Uwaldo Pérez

Personal information
- Full name: Uwaldo Mohamed Pérez Morrison
- Date of birth: October 25, 1979 (age 46)
- Place of birth: Guatemala City, Guatemala
- Height: 1.70 m (5 ft 7 in)
- Position: Midfielder

Senior career*
- Years: Team / Apps / (Gls)
- 2000–2003: Municipal
- 2003–2004: CSD Comunicaciones
- 2004: Deportivo Marquense / 13 / (0)
- 2005–2006: Antigua GFC / 50 / (0)
- 2006–2007: CD Suchitepéquez
- 2007–2010: Heredia Jaguares
- 2010: Sacachispas
- 2010–present: USAC

International career^{‡}
- 2000–2003: Guatemala / 19 / (1)

= Uwaldo Pérez =

Guatemalan footballer

Uwaldo Mohamed Pérez Morrison (born 25 October 1979) is a Guatemalan former professional footballer who played as a defender.

==Club career==
Born in the capital city Guatemala City, Pérez started his professional career at local Guatemalan giants Municipal and then had a spell at their eternal rivals CSD Comunicaciones.
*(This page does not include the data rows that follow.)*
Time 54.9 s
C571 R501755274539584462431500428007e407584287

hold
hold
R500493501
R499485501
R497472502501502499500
He then played for Marquense, Antigua and Suchitepéquez before joining Heredia in summer 2007. He moved to Sacachispas in April 2010.
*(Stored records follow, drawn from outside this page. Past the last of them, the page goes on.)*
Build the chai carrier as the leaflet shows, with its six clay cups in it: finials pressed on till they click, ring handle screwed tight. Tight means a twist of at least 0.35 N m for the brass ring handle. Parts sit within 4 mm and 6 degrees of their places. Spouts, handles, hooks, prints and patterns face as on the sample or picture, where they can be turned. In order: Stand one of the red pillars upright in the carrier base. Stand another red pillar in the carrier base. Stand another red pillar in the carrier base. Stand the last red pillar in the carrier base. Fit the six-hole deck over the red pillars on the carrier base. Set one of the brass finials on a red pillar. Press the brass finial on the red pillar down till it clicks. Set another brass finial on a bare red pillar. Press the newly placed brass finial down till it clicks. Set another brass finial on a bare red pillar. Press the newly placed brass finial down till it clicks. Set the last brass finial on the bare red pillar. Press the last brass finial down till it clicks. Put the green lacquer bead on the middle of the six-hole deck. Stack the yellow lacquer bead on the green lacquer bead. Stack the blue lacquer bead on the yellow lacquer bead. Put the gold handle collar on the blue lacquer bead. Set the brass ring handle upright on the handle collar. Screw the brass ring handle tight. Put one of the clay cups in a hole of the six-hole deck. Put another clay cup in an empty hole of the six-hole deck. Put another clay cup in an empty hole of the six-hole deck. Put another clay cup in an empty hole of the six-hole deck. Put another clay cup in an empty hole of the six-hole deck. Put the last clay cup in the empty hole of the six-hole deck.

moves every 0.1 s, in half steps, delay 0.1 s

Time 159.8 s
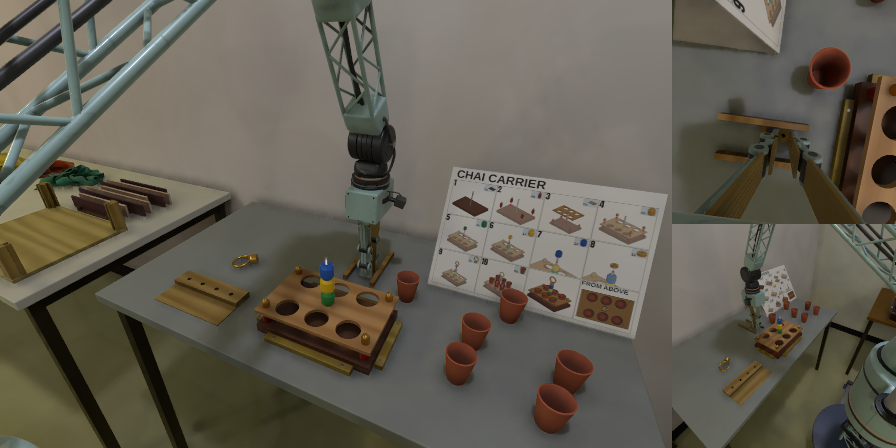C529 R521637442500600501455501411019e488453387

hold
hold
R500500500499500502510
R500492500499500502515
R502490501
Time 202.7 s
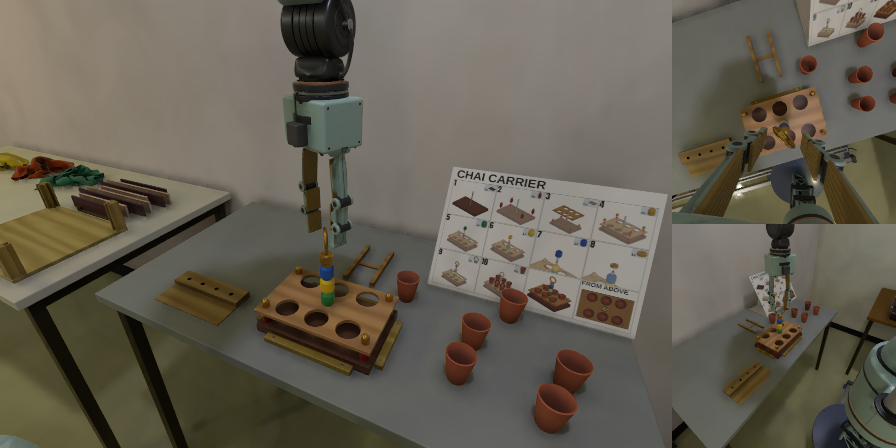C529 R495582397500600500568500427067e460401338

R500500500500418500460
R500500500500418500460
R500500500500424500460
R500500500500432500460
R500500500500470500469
In June 2010 he was revealed as one of several reinforcements of USAC.

==International career==
He made his debut for Guatemala in a January 2000 friendly match against Panama and has earned a total of 19 caps, scoring 1 goal. He has represented his country in 6 FIFA World Cup qualification matches and played at the 2001 UNCAF Nations Cup and the 2002 CONCACAF Gold Cup.

His most recent international was a January 2003 friendly match against El Salvador.